However, despite these laboratory successes, Einstein’s critique of this entanglement phenomenon (which was never demonstrated during his lifetime) still manages to assert itself; such a correlation, or “communication”, asserted Einstein, could only occur at physically local distances (technically: local relativistic causality, where determining variables are in relative proximity to the measured particles). This causal necessity is called locality, or “local realism”, and is a consequence of Einstein’s “principle of local action”.

Analogously, a pool ball cannot influence another pool ball (analogous to the correlation between two photons) unless it at some point physically (locally) touches the second pool ball — even if through an intermediate source, such as another pool ball (where the kinetic energy is transferred through neighboring pool balls). This makes intuitive, “common” sense. The “spooky action at a distance” described in Quantum Mechanics — in which the behavior of one entangled particle seems to “know” or influence what the other entangled particles is doing — appears to violate this basic, common sense notion. This is one of the main reasons why Einstein initially rejected components of Quantum Theory.*

quantum entanglementIn Quantum Mechanics (QM), such two and multi-particle, entangled systems cannot be mathematically described independently of each other; they behave as a unitary system.

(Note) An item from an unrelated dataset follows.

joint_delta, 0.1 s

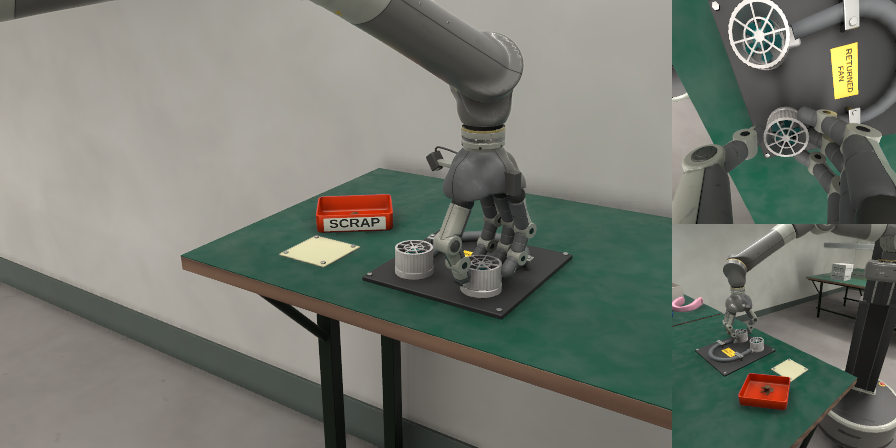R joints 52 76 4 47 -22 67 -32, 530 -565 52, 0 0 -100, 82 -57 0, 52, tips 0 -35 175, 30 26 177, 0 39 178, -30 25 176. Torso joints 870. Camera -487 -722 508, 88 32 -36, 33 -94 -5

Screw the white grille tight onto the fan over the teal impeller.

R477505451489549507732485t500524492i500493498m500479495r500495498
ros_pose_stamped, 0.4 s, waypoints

However, because previous entanglement experiments did not control for variables that might be enabling local causality, ”true” quantum entanglement (as proposed in the famous Bell’s theorem) could not be definitively demonstrated, or proven. The previous lack of experimental control creates a loophole, of sorts, in which Einstein’s principle of local action — that two distant objects can not have direct influence on each other — might still be valid (sometimes referred to as the ‘hidden local variables theory’).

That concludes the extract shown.